The adventures of an analog engineer and digital storyteller who studies emerging networks and their impact on the great game of business.
Oct 5, 2007

Email. Love it or hate it, but our overflowing inboxes have become an integral part of our personal and professional lives. Unfortunately, it has become a garbage disposal of information. Think about it. Your inbox is crammed with messages that have nothing to do with one another.

Take my work-email inbox for instance. It contains messages from my coworkers, my wife, and even my mom. Sprinkled among these various threads are other things like newsletters and of course, the dreaded spam.

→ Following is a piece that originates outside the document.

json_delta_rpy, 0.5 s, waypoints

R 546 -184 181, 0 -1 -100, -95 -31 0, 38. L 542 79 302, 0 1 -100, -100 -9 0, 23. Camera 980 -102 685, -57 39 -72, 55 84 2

So, let’s take a look at the tyranny of my inbox from the perspective of your newsletter…the one that I found interesting enough to subscribe to, but begrudgingly because you didn’t offer to me as an RSS feed.

Can you predict my experience for reading your newsletter? For example, what “context” am I viewing it through. Am I in the right frame of mind to read it? Unfortunately, you can’t be sure. I could have just read bad news from a customer, spent ten minutes eliminating spam, or just learned of a new project with an impossible schedule. You see, my email inbox collects messages that only have one thing in common…that they are intended for me. Unfortunately they all fight with each other for priority and contextually have nothing in common.

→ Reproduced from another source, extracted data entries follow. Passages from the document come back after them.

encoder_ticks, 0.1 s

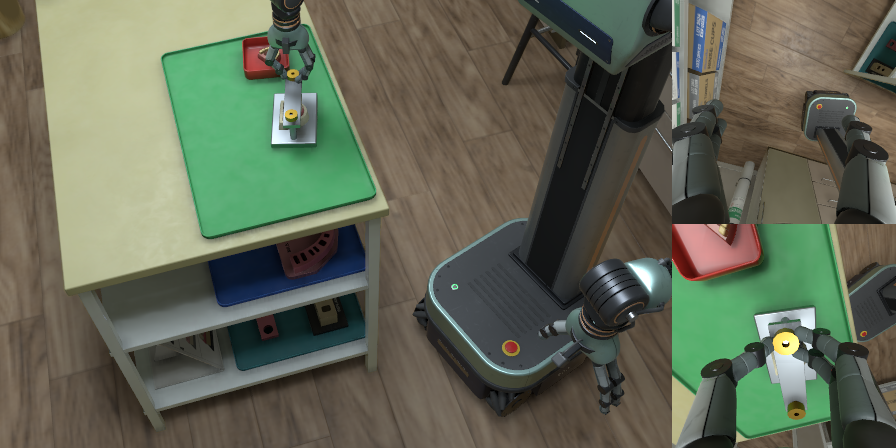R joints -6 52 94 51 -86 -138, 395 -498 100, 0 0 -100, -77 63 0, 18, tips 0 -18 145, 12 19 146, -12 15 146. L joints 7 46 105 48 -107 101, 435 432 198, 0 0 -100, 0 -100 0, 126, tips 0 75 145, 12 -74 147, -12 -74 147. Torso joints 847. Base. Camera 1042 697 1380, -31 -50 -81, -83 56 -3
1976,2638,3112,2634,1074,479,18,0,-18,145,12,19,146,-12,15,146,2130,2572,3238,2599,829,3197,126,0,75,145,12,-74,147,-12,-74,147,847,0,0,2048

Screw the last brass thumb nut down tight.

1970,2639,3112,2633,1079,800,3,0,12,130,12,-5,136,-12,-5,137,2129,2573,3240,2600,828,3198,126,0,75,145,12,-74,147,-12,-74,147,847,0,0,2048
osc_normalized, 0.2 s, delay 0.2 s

The truth is that I want to receive your newsletter; I wouldn’t have subscribed to the thing if I didn’t. But just like your other customers, I’m busy. We’re all juggling multiple priorities, projects, need to catch that plane and most importantly, need to spend time with our families. I still want your information, but I’d just rather it not compete with the tyranny of my inbox. And here’s the rub, if I’m feeling overwhelmed by the backlog of messages in my inbox, I’m gonna send your newsletter to my trash folder, where it’ll never to be seen again.

But what if you offered your newsletter as an RSS feed — one that I can read with my feedreader? Then, I’ll read it in the context by which you prefer, when I’ve decided that it is time to read it. Oh, and when I’m done with your feed, I don’t really delete it, do I? By its very nature, RSS gives me a sort of archival mechanism, whereby I can return to the article/post for later use.